There has to be a better way to solve this problem. As a result, I have implemented several deep learning architectures that far surpass the traditional denoising filters. In this blog, I will explain my approach step-by-step as a case study, starting from the problem formulation to implementing the state-of-the-art deep learning models, and then finally see the results.
- What is noise in images?
- Problem Formulation
- Machine Learning Problem Formulation
- Source of Data
- Exploratory Data Analysis
- An Overview on Traditional Filters for Image Denoising
- Deep Learning Models for Image Denoising
- Results Comparison
- Future Work and Scope for Improvement
1. What is noise in images?
Image noise is a random variation of brightness or color information in the images captured. It is degradation in image signal caused by external sources. Mathematically, noise in an image can be represented by,
A(x,y) = B(x,y) + H(x,y)
A(x,y)= function of noisy image;
B(x,y)= function of original image;
H(x,y)= function of noise;
To understand more about noise, check out this blog.
2. Problem Formulation
Traditional image denoising algorithms always assume the noise to be homogeneous Gaussian distributed.

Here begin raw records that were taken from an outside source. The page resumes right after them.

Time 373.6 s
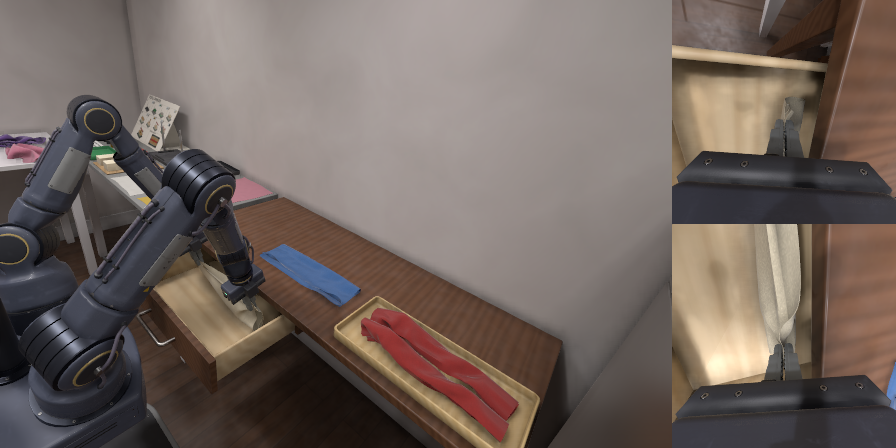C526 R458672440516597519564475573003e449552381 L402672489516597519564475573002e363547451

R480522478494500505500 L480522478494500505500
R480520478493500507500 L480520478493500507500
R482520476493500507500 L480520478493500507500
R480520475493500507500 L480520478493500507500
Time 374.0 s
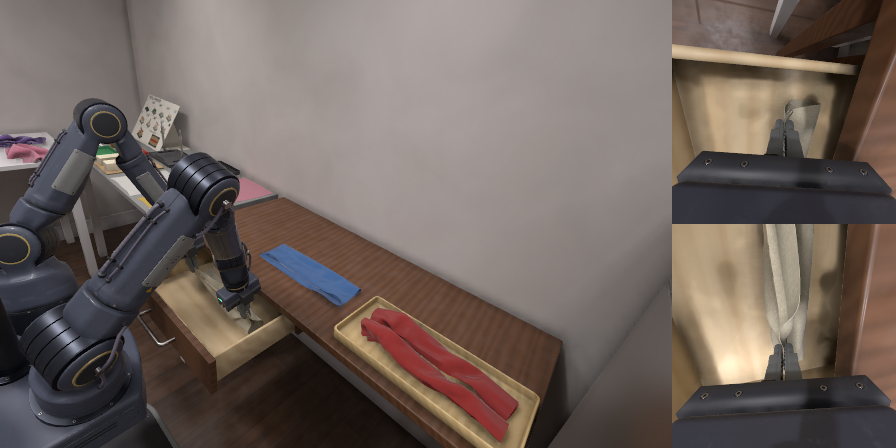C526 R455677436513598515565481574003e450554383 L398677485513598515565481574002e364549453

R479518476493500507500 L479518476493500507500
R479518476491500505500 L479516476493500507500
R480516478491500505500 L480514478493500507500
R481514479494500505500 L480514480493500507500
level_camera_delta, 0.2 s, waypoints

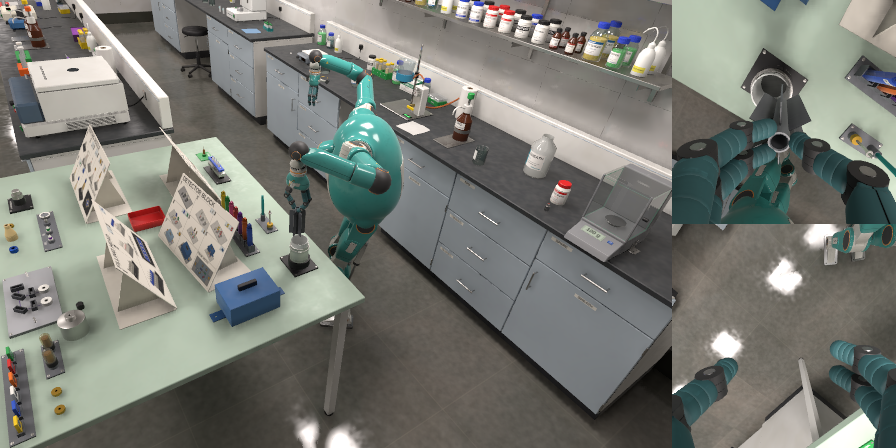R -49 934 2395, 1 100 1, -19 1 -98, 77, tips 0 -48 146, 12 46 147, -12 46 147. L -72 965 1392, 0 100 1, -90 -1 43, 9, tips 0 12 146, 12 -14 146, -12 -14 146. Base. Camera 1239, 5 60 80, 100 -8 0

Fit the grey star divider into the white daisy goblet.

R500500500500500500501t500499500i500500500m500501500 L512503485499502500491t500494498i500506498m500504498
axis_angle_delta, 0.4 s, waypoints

However, in practice, the noise on real images can be much more complex. Such noise on real images is called Real-noise or Blind-noise. Traditional filters fail to perform well on images with such noise.
So, the problem formulation becomes,
How can we denoise images containing blind noise?
Objective and Constraints
- The goal is to denoise the color images with blind noise
- No latency constraint, because I would like to denoise the images as close to the ground truth as possible, even if it takes a reasonable amount of time
The term blind denoising refers to the fact that the basis used for denoising is learned from the noisy sample itself during denoising. In other words, whatever deep learning architecture we build should learn the noise distribution in the images inherently and denoise it. So as always, it all depends on the type of data we provide to the deep learning model.
3. Machine Learning Problem Formulation
First, let us consider the format of an RGB image.
Any RGB image has three color channels – Red, Green, and Blue, for each pixel.
Now, each color is represented by an 8-bit number which has a range of 0–255. So, any image can be represented by a 3-dimensional matrix.
Now consider the same thing for a noisy image.
We saw in the earlier section that noise is a random variation in the pixels. In other words, some of the pixels’ numeric values for the 3 channels in the image is corrupted. To restore the image to its original form, we need to rectify those corrupted pixel values.
Type of Machine Learning problem
- We can look at this as a supervised learning regression problem, where we are predicting the true value of the corrupted pixel [number in the range of 0–255].
Loss function and Performance Metric
- The loss that I will be using is MSE (Mean Squared Error). The lower the score better it is.
- For performance evaluation, I will be using two metrics,
PSNR (Peak Signal to Noise Ratio)
SSIM (Structural Similarity Index Measure)
For both, the higher the score better it is.
4. Source of Data
As this is a supervised learning problem, we need the pair of noisy images (x) and ground truth images (y).
I have collected the data from three sources.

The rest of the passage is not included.